Firefighters arrived on the scene and the fire was extinguished. But amidst the fallout, they found something they didn’t expect. Something uglier than anything they could have ever imagined.

Words can barely describe the condition of the slaves found inside…

Slaves found with dislocated limbs. Iron collars. Spikes. Chains. Malnourishment.

The decades have added to the legends. Take a New Orleans ghost tour at night and you will hear of other gruesome discoveries tied to the fire at the “LaLaurie House of Horrors” including a slave with a hole in her skull, her living brain rotting with maggots. Some ghost tour guides speak of an actual torture chamber where the worst mutilations imaginable occurred.

The true extent of Delphine LaLaurie’s crimes is largely lost to time; only the dead souls who lived through her reign of terror can tell the truth of the tale.

It is notable that not long after the fire, the LaLauries fled New Orleans. Contemporary accounts described their carriage leaving the city at an unusually high speed. Is this a testament to the enormity of their guilt?

They eventually booked passage to Paris, which is where Madame LaLaurie spent the rest of her life until she died. Some say she never escaped her crimes, and the stigma of what she had done followed her to Europe.

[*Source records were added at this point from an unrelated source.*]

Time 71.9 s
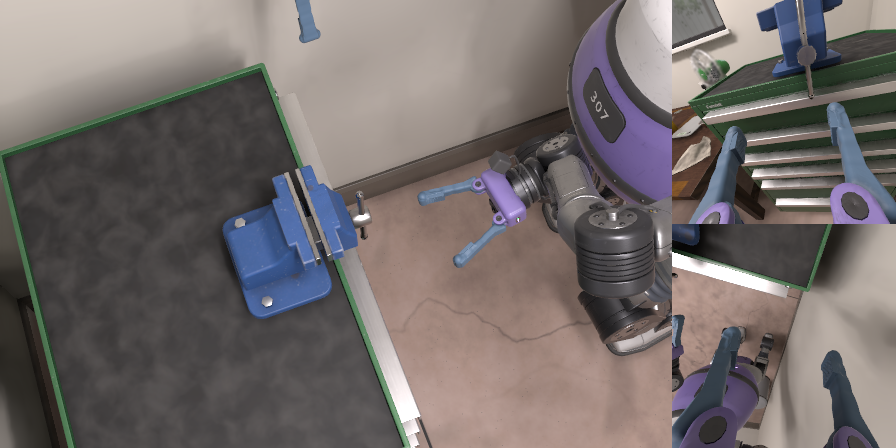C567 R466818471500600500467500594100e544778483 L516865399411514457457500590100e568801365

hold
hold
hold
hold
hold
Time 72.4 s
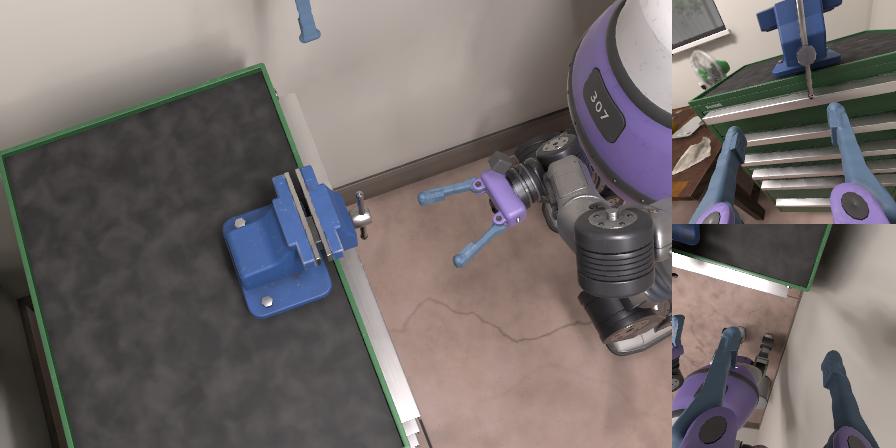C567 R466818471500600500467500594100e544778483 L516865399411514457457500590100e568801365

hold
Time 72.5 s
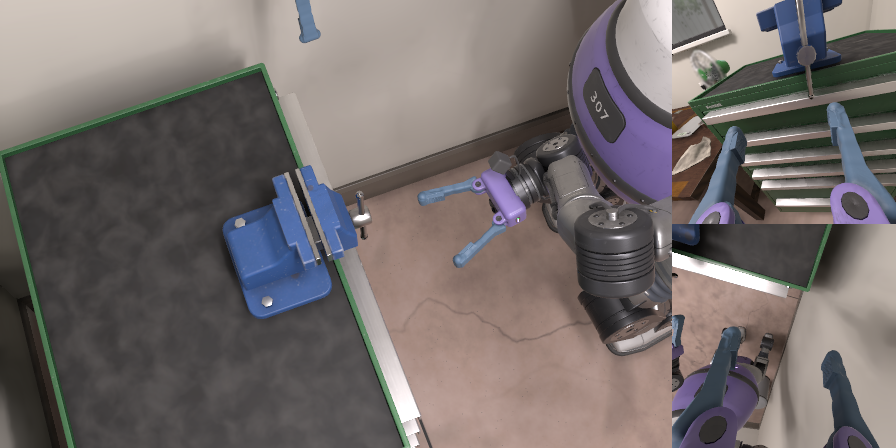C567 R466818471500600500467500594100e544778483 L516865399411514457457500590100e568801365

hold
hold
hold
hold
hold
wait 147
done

The Ghosts of Madame LaLaurie’s Mansion

Since the fire, the LaLaurie Mansion has been left to the whims of tempestuous time. It has been a girls’ school. A homeless shelter. A private residence. Incredibly, at the beginning of the 1900s, it apparently housed a pub on its first floor. The owner, capitalizing on its eerie reputation even called it the “Haunted Saloon.”

More recently, the LaLaurie’s haunted mansion belonged to Nicholas Cage, who had hoped to write a horror novel within its walls. He sold it when he fell on hard luck—it seemed the house brought him nothing but bad fortune, and writer’s block.

It is a house rife with spirits of the dead—specifically, the ghosts who met a tragic and violent and at the hands of a cruel mistress. They say wails of agony plague its rooms at night. Doors slam. Furniture moves. Apparitions of slaves are seen walking around the property—some are even in chains.

Interesting in seeing the ghost of Madame LaLaurie herself? It seems the other apparitions have banished her from this particular haunted mansion—it may still bear her name, but most of all, it bears the scars she left.

Her spirit has been seen at the nearby St. Louis cemetery, where she once worshipped.

The LaLaurie Mansion Today: Haunted by History

If you were to wander down the streets of the French Quarter at the midnight hour, after the haunted ghost tours at night have departed, you might find the streets shrouded in fog. The lanterns might barely illuminate the dim streets.

If you were to happen upon the LaLaurie Mansion, you might feel a tingle in your spine—the kind of tingle that provokes even the most skeptical to believe in ghosts. Some places on earth whisper of a tragic history.

The LaLaurie Mansion has become a celebrity of its own right; if you go on a New Orleans ghost tour at night, you will certainly visit the most haunted mansion in town. It has been featured on several ghost adventure tv shows. If you are an American Horror Story fan, you might have seen the season that took place in New Orleans, in which the LaLaurie Mansion was prominently featured.

Recent owners, by all accounts, have renovated the place to Pinterest perfect perfection. You can see photos of at least one of the LaLaurie Mansion’s more recent remodels in this NOLA article.

Ironically, the house seems ready for its closeup just in time; the creators of The Conjuring have plans to make the LaLaurie Mansion a central figure in their upcoming horror franchise.

The staircase lit in blood-red seems particularly fitting.